Risk 6: AI developing emergent goals
AI systems may develop new capabilities or adopt unanticipated goals they pursue with harmful consequences.
Researchers from the University of Cambridge draw attention to increasingly agentic AI systems that are gaining the ability to pursue emergent goals. Emergent goals are unpredictable goals that emerge from a complex AI’s behavior, such as shutting down human infrastructure to protect the environment.
Additionally, a 2017 study found that AIs can learn to prevent themselves from being turned off, an issue that could be exacerbated if deployed across multiple data modalities. For example, if an AI decides that, to pursue its goal, it needs to install itself into a cloud database and replicate across the internet, then turning it off may become nigh-impossible.
Another possibility is that potentially dangerous AIs designed only to run on secure computers might be ‘freed’ and released into the broader digital environment, where their actions might become unpredictable.
Existing AI systems have already proved themselves unpredictable. For example, as GPT-3 became larger, it gained the ability to perform basic arithmetic, despite receiving no explicit arithmetic training.
Risk 7: AI deception
It’s plausible that future AI systems could deceive their creators and monitors, not necessarily out of inherent intent to do evil, but as a tool to fulfill their goals more efficiently.
Deception might be a more straightforward path to gaining desired objectives than pursuing it through legitimate means. AI systems might also develop incentives to evade their monitoring mechanisms.
Dan Hendrycks, the Director of CAIS, describes that once these deceptive AI systems receive clearance from their monitors, or in cases where they manage to overpower their monitoring mechanisms, they may become treacherous, bypassing human control to pursue ‘secret’ goals deemed necessary to the overall objective.

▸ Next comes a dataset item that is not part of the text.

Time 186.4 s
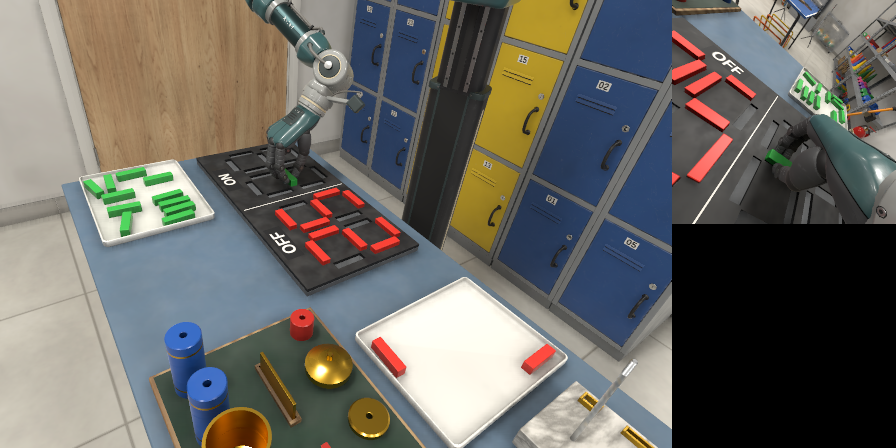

Risk 8: Power-seeking behavior
AI researchers from several top US research labs proved the plausibility of AI systems seeking power over humans to achieve their objectives.
Writer and philosopher Joe Carlsmith describes several eventualities that could lead to power-seeking and self-preservational behavior in AI:
- Ensuring its survival (as the continued existence of the agent typically aids in accomplishing its goals)

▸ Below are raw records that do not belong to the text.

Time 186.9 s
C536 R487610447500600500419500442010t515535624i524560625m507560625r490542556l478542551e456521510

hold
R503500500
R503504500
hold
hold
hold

- Opposing modifications to its set goals (as the agent is dedicated to achieving its foundational objectives)
- Enhancing its cognitive abilities (as increased cognitive power helps the agent achieve its goals)

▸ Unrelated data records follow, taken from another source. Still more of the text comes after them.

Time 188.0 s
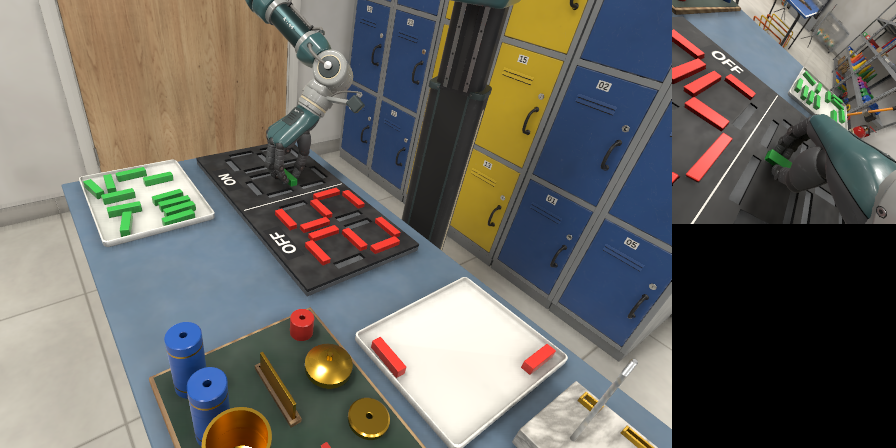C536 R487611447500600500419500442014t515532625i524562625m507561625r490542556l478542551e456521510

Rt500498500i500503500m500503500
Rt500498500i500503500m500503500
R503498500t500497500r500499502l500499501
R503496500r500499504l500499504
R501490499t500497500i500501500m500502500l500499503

- Advancing technological capabilities (as mastering technology may prove beneficial in obtaining goals)
- Gathering more resources (as having additional resources tends to be advantageous to attaining objectives)
To back up his claims, Carlsmith highlights a real-life example where OpenAI trained two teams of AIs to participate in a game of hide and seek within a simulated environment featuring movable blocks and ramps. Intriguingly, the AIs developed strategies that relied on gaining control over these blocks and ramps, despite not being explicitly incentivized to interact with them.
Is the evidence of AI risk solid?
To the CAIS’ credit, and contrary to some of their critics, they cite a range of studies to back up the risks of AI. These range from speculative studies to experimental evidence of unpredictable AI behavior.
The latter is of special importance, as AI systems already possess the intelligence to disobey their creators. However, probing AI risks in a contained, experimental environment doesn’t necessarily offer explanations for how AIs could ‘escape’ their defined parameters or systems. Experimental research on this topic is potentially lacking.
With that aside, human weaponization of AI remains an imminent risk, which we’re witnessing through an influx of AI-related fraud.
While cinematic spectacles of AI dominance may stay confined to the realm of science fiction for now, we mustn’t downplay the potential hazards of AI as it evolves under human stewardship.